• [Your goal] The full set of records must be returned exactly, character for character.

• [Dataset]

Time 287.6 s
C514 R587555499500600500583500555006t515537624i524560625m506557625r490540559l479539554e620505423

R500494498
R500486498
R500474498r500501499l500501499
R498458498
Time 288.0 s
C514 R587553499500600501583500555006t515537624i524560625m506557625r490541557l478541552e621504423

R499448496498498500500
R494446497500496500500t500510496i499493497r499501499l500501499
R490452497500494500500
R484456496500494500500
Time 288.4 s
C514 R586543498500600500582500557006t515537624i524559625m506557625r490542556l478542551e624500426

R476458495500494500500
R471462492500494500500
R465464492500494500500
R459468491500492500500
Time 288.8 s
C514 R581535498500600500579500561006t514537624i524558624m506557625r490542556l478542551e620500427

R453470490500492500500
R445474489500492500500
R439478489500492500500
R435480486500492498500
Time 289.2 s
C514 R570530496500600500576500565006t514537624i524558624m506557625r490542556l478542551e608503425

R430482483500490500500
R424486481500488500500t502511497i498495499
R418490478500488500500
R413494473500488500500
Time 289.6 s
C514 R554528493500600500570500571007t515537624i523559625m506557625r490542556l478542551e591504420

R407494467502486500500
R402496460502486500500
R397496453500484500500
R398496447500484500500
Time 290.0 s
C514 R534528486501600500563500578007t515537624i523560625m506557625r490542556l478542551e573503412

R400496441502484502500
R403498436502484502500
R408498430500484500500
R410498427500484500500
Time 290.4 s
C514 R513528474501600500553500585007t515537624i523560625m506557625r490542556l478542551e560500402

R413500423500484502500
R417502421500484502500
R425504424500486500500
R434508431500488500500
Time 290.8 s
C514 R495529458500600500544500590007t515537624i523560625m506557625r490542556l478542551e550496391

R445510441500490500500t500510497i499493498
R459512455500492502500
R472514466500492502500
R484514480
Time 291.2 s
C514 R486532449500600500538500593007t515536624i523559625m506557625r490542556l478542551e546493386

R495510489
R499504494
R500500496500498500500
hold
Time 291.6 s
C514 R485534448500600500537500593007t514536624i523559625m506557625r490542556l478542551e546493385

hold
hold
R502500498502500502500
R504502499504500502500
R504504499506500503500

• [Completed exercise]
Time 287.6 s
C514 R587555499500600500583500555006t515537624i524560625m506557625r490540559l479539554e620505423

R500494498
R500486498
R500474498r500501499l500501499
R498458498
Time 288.0 s
C514 R587553499500600501583500555006t515537624i524560625m506557625r490541557l478541552e621504423

R499448496498498500500
R494446497500496500500t500510496i499493497r499501499l500501499
R490452497500494500500
R484456496500494500500
Time 288.4 s
C514 R586543498500600500582500557006t515537624i524559625m506557625r490542556l478542551e624500426

R476458495500494500500
R471462492500494500500
R465464492500494500500
R459468491500492500500
Time 288.8 s
C514 R581535498500600500579500561006t514537624i524558624m506557625r490542556l478542551e620500427

R453470490500492500500
R445474489500492500500
R439478489500492500500
R435480486500492498500
Time 289.2 s
C514 R570530496500600500576500565006t514537624i524558624m506557625r490542556l478542551e608503425

R430482483500490500500
R424486481500488500500t502511497i498495499
R418490478500488500500
R413494473500488500500
Time 289.6 s
C514 R554528493500600500570500571007t515537624i523559625m506557625r490542556l478542551e591504420

R407494467502486500500
R402496460502486500500
R397496453500484500500
R398496447500484500500
Time 290.0 s
C514 R534528486501600500563500578007t515537624i523560625m506557625r490542556l478542551e573503412

R400496441502484502500
R403498436502484502500
R408498430500484500500
R410498427500484500500
Time 290.4 s
C514 R513528474501600500553500585007t515537624i523560625m506557625r490542556l478542551e560500402

R413500423500484502500
R417502421500484502500
R425504424500486500500
R434508431500488500500
Time 290.8 s
C514 R495529458500600500544500590007t515537624i523560625m506557625r490542556l478542551e550496391

R445510441500490500500t500510497i499493498
R459512455500492502500
R472514466500492502500
R484514480
Time 291.2 s
C514 R486532449500600500538500593007t515536624i523559625m506557625r490542556l478542551e546493386

R495510489
R499504494
R500500496500498500500
hold
Time 291.6 s
C514 R485534448500600500537500593007t514536624i523559625m506557625r490542556l478542551e546493385

hold
hold
R502500498502500502500
R504502499504500502500
R504504499506500503500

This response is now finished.